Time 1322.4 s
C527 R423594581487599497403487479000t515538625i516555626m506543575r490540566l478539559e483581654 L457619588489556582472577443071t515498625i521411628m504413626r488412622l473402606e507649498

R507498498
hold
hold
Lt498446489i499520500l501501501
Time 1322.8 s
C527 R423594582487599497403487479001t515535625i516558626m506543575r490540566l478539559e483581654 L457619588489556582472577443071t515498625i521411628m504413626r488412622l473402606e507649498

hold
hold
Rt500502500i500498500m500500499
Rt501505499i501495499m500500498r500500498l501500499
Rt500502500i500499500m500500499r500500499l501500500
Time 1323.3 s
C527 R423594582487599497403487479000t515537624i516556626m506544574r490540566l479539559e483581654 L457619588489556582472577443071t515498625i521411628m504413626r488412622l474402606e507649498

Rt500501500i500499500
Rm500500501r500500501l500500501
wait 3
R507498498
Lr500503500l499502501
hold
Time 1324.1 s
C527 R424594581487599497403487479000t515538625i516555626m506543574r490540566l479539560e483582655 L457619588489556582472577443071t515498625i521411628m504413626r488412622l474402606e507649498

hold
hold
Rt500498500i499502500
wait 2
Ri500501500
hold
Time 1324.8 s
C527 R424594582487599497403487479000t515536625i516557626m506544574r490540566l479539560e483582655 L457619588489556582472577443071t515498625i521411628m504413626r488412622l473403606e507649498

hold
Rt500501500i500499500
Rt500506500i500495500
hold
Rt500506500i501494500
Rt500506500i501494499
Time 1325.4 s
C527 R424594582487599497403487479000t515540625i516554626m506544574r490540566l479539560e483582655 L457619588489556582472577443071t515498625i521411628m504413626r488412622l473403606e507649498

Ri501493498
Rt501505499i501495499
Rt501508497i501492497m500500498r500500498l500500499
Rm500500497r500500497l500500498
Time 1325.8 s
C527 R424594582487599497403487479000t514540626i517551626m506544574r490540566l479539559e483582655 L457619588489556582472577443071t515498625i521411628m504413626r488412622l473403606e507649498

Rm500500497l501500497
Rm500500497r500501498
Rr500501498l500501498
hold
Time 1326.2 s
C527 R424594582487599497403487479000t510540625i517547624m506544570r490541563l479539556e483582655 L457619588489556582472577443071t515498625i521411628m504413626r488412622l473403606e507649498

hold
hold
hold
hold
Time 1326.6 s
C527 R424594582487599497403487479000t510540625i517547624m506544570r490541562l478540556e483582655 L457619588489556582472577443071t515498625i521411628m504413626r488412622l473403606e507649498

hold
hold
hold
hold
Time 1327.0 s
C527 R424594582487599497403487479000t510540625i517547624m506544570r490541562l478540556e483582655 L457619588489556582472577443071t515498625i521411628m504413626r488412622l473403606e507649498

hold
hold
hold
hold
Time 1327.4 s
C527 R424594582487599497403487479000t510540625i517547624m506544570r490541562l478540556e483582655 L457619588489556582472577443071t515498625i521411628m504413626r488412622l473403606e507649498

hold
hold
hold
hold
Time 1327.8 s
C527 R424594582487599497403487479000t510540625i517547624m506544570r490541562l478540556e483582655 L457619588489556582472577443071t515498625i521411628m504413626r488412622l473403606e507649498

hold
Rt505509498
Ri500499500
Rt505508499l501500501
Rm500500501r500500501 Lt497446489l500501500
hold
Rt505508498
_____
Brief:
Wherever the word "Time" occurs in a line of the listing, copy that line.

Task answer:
Time 1322.4 s
Time 1322.8 s
Time 1323.3 s
Time 1324.1 s
Time 1324.8 s
Time 1325.4 s
Time 1325.8 s
Time 1326.2 s
Time 1326.6 s
Time 1327.0 s
Time 1327.4 s
Time 1327.8 s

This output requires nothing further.